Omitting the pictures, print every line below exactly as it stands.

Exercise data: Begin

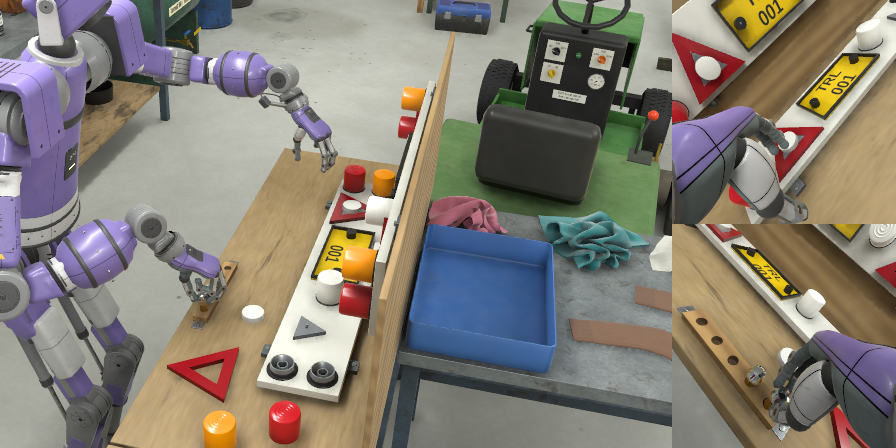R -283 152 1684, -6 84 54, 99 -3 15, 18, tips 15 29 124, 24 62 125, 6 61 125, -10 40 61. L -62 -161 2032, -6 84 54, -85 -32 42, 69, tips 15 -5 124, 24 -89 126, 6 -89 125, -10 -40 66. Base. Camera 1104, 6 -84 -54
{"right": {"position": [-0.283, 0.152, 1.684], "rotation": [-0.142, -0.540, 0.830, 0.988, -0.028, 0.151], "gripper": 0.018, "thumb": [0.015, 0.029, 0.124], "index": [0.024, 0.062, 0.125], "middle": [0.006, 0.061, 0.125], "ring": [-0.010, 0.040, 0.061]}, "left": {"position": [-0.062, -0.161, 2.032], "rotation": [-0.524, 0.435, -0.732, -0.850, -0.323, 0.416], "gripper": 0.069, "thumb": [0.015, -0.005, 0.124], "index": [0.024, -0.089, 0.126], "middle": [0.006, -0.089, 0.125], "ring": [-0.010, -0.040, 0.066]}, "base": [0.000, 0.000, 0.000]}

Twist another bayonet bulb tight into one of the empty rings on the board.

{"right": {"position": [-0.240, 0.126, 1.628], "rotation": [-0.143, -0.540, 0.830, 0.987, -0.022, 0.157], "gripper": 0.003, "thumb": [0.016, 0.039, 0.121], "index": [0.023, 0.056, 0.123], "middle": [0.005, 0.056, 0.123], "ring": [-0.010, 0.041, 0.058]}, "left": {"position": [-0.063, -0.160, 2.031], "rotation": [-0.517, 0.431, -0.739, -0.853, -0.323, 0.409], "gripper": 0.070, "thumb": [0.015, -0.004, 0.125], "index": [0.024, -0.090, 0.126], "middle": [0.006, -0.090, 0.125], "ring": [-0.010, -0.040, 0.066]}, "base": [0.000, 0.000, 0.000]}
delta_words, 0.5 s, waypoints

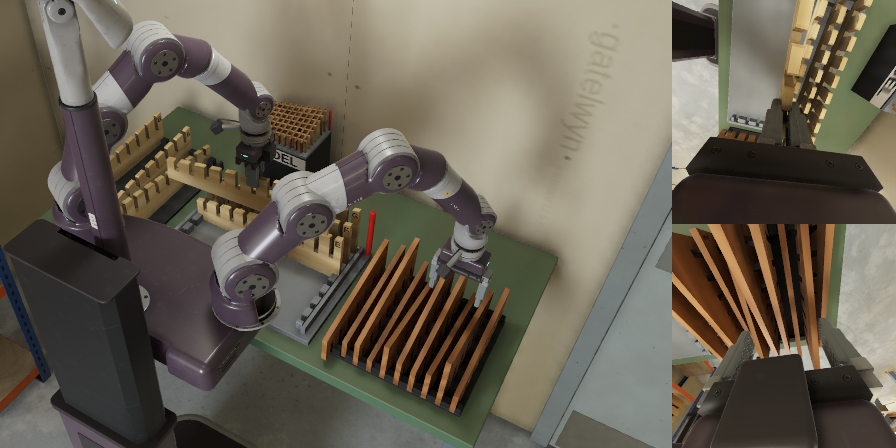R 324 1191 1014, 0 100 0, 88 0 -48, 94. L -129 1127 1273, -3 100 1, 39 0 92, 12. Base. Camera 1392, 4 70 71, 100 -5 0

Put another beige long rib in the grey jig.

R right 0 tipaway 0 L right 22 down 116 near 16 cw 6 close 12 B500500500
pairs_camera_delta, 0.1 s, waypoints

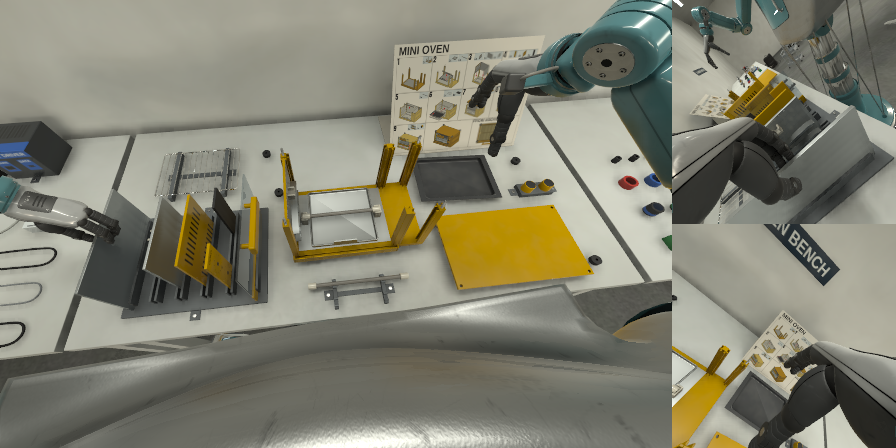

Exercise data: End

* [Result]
R -283 152 1684, -6 84 54, 99 -3 15, 18, tips 15 29 124, 24 62 125, 6 61 125, -10 40 61. L -62 -161 2032, -6 84 54, -85 -32 42, 69, tips 15 -5 124, 24 -89 126, 6 -89 125, -10 -40 66. Base. Camera 1104, 6 -84 -54
{"right": {"position": [-0.283, 0.152, 1.684], "rotation": [-0.142, -0.540, 0.830, 0.988, -0.028, 0.151], "gripper": 0.018, "thumb": [0.015, 0.029, 0.124], "index": [0.024, 0.062, 0.125], "middle": [0.006, 0.061, 0.125], "ring": [-0.010, 0.040, 0.061]}, "left": {"position": [-0.062, -0.161, 2.032], "rotation": [-0.524, 0.435, -0.732, -0.850, -0.323, 0.416], "gripper": 0.069, "thumb": [0.015, -0.005, 0.124], "index": [0.024, -0.089, 0.126], "middle": [0.006, -0.089, 0.125], "ring": [-0.010, -0.040, 0.066]}, "base": [0.000, 0.000, 0.000]}

Twist another bayonet bulb tight into one of the empty rings on the board.

{"right": {"position": [-0.240, 0.126, 1.628], "rotation": [-0.143, -0.540, 0.830, 0.987, -0.022, 0.157], "gripper": 0.003, "thumb": [0.016, 0.039, 0.121], "index": [0.023, 0.056, 0.123], "middle": [0.005, 0.056, 0.123], "ring": [-0.010, 0.041, 0.058]}, "left": {"position": [-0.063, -0.160, 2.031], "rotation": [-0.517, 0.431, -0.739, -0.853, -0.323, 0.409], "gripper": 0.070, "thumb": [0.015, -0.004, 0.125], "index": [0.024, -0.090, 0.126], "middle": [0.006, -0.090, 0.125], "ring": [-0.010, -0.040, 0.066]}, "base": [0.000, 0.000, 0.000]}
delta_words, 0.5 s, waypoints

R 324 1191 1014, 0 100 0, 88 0 -48, 94. L -129 1127 1273, -3 100 1, 39 0 92, 12. Base. Camera 1392, 4 70 71, 100 -5 0

Put another beige long rib in the grey jig.

R right 0 tipaway 0 L right 22 down 116 near 16 cw 6 close 12 B500500500
pairs_camera_delta, 0.1 s, waypoints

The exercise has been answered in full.